Following are the 6 most important facts of joint home loans:
Co-Applicants: What is the definition of Co-applicant? This is the most common question one asks. A co-applicant is the person who jointly takes a loan along with you. It is important to understand the difference between a co-applicant and a co-owner. A co-owner includes all the owners of the property. Banks insist that all co-owners be necessarily co-applicants. Hence, all co-applicants may not be co-owners but all co-owners have to necessarily be co-applicants. A co-applicant can be your spouse, parent, sibling or child.
Paperwork: In case of a joint home loan, both the applicants have to submit all documents required for processing the loan such as, copy of Permanent Account Number (PAN), address proof, income proof, bank statements and documents relating to the property.
Loan eligibility: Increase in the loan eligibility is one of the biggest benefits of a joint home loan. The lenders will consider the income of all the applicants thereby, increasing the loan eligibility value.
Repayment liability: When you are a co-applicant, the lender also makes you liable to repay the loan amount. So, the responsibility of repaying the loan is also on the shoulder of the co-applicant. If one of the borrowers fail to pay, the responsibility of footing the equated monthly installment (EMI) automatically shifts to the other borrower.

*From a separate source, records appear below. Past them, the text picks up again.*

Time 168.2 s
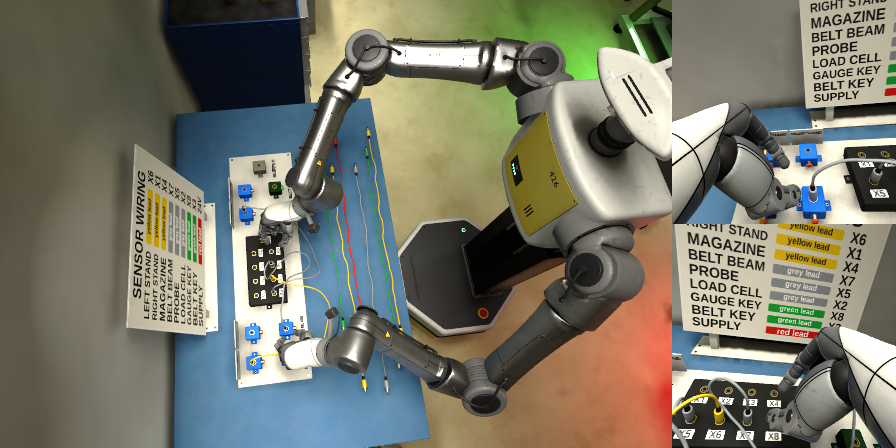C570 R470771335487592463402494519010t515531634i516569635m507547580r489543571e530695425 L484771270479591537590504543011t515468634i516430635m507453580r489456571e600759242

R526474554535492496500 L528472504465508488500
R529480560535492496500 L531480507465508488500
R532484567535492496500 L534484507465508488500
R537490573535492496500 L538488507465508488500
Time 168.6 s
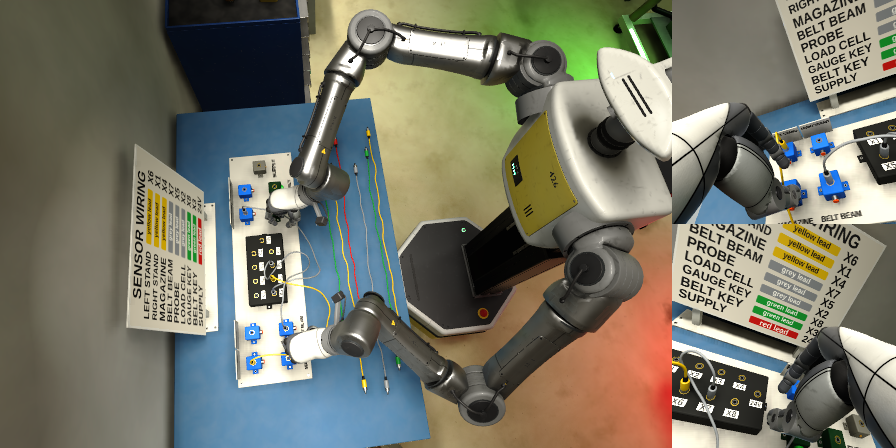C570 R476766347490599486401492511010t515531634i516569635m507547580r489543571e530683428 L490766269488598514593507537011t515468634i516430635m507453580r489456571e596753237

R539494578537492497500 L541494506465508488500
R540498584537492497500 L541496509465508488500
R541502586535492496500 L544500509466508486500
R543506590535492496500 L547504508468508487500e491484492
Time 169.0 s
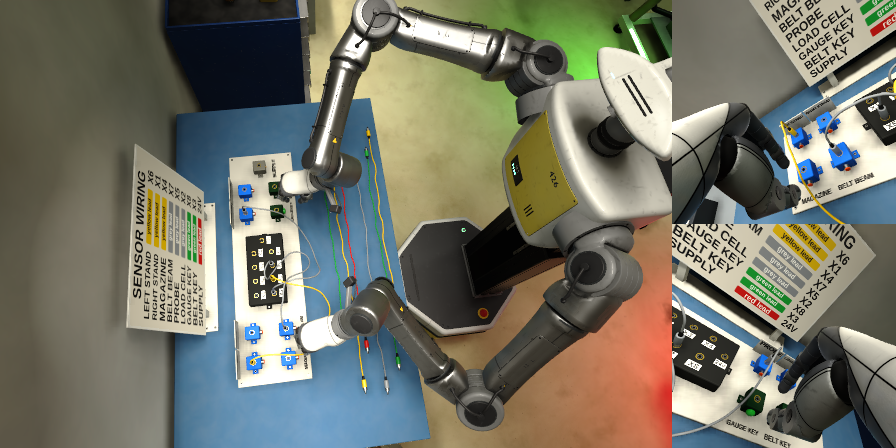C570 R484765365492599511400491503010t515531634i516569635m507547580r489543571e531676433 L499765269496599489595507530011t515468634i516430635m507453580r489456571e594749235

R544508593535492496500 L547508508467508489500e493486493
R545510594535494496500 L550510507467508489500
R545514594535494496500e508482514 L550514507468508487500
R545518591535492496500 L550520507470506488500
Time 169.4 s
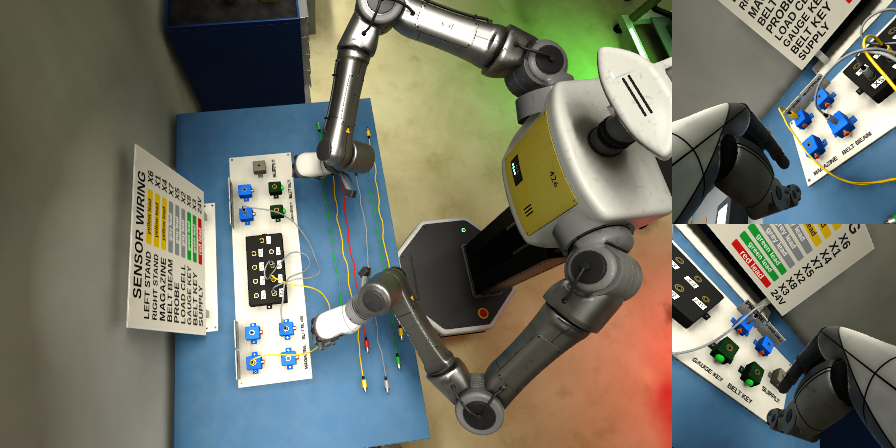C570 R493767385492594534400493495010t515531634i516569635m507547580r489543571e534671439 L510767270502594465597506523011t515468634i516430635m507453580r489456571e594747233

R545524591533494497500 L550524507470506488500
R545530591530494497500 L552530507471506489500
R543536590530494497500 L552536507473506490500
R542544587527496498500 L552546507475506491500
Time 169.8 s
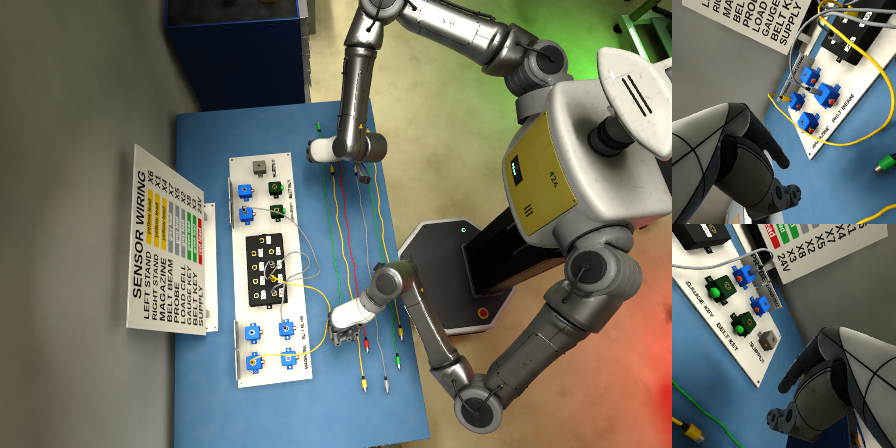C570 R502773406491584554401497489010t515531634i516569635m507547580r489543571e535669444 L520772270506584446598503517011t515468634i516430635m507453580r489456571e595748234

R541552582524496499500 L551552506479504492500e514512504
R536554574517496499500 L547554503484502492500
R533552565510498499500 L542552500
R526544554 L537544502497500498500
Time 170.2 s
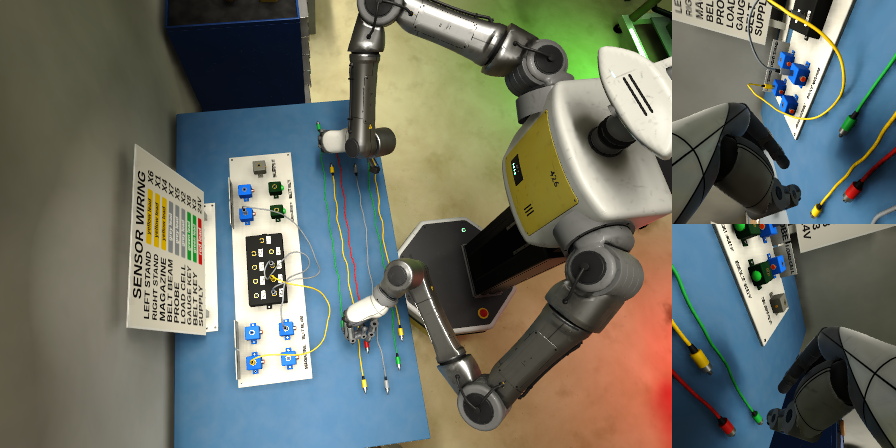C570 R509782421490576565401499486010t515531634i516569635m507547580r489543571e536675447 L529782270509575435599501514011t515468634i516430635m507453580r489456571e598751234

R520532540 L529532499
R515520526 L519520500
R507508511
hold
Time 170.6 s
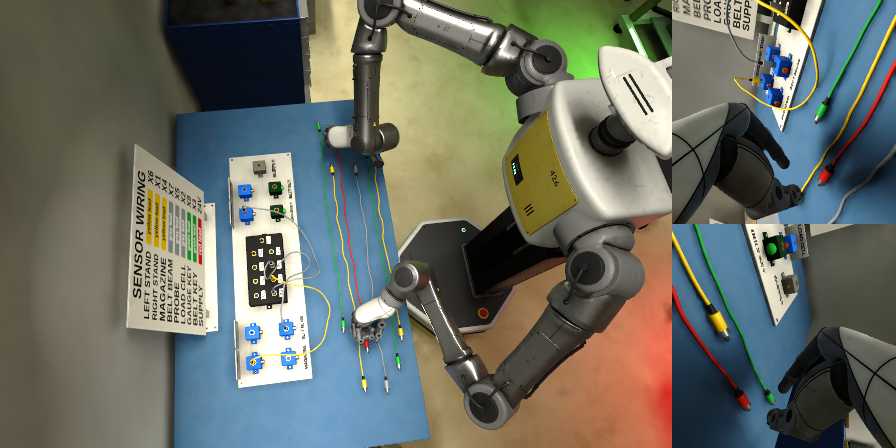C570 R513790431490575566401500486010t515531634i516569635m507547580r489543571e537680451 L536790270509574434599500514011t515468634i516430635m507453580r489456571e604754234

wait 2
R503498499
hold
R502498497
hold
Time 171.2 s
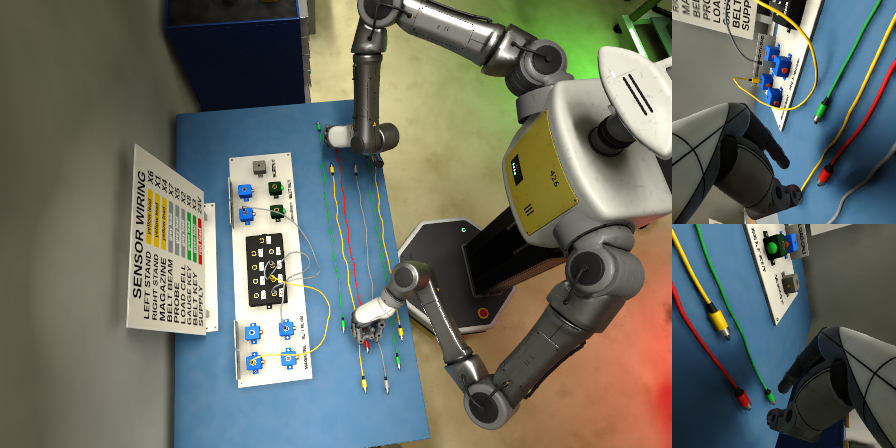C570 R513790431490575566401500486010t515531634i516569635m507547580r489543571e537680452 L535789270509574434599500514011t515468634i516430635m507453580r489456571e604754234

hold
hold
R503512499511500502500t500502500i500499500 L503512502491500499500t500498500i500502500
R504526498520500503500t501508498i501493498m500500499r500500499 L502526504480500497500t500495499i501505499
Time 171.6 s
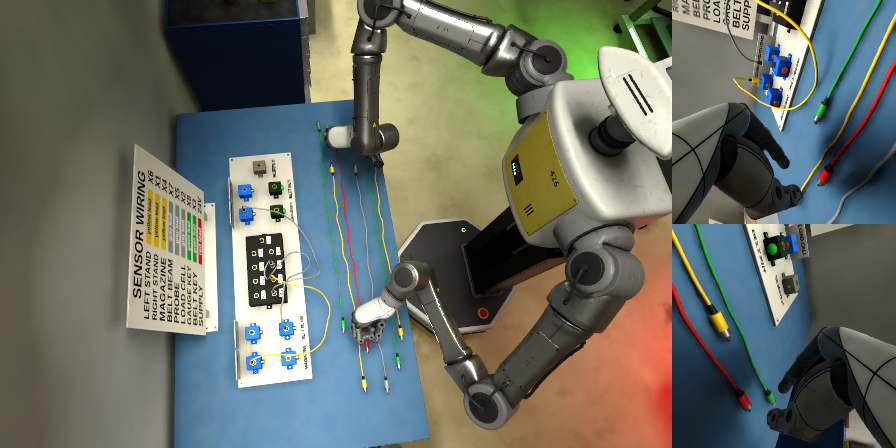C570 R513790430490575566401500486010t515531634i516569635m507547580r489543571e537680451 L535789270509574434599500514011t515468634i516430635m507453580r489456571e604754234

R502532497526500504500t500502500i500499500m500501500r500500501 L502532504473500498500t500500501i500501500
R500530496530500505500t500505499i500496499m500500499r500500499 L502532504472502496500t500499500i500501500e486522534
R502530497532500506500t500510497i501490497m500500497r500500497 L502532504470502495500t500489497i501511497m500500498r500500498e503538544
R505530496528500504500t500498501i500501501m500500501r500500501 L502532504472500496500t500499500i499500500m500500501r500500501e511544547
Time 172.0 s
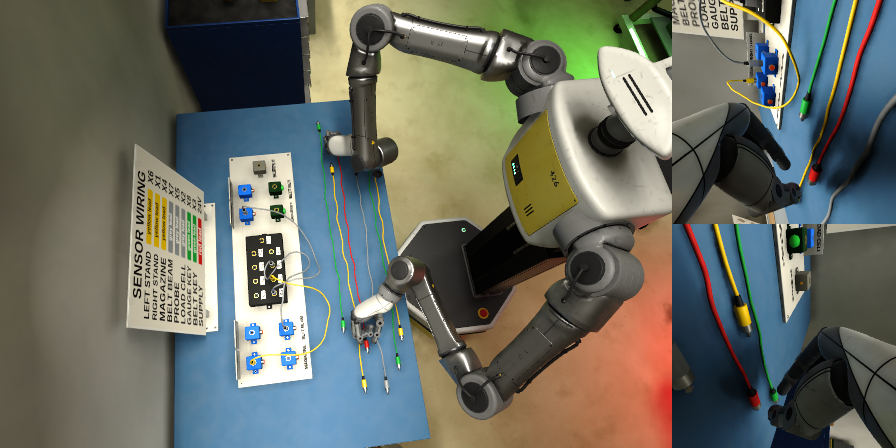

Tax benefits: When you are equally responsible for repaying the loan, it is but logical that you get to enjoy the tax benefits as well. Under Section 80C of the Income Tax Act (IT-Act), a home loan borrower is eligible for tax benefit of the principal re-payment of up to Rs 1 lakh and Rs 1.5 lakh of interest re-payment under Section 24 of the same act. In case of a joint home loan, both applicants are eligible to enjoy these benefits proportionate to the extent of contribution towards re-payment.
Cibil score: This is the most important part where you are considering higher loan eligibility as the main reason of availing a joint home loan. If all the applicants in a joint home loan have a good Cibil score, then it is a cake walk to get the loan approval. If one of the applicants has a bad Cibil score then the lenders do not consider his/her income to increase eligibility, but the lenders do make exceptions in certain cases. Considering the income of a person who has a bad Cibil score is completely at the discretion of the lender.
So, it is important to understand that joint home loans do come with a great deal of benefits along with proportionate liabilities. So if you want to enhance your loan eligibility, approach your blood relatives but make sure you have a clear strategy to repay the higher loan amount on time.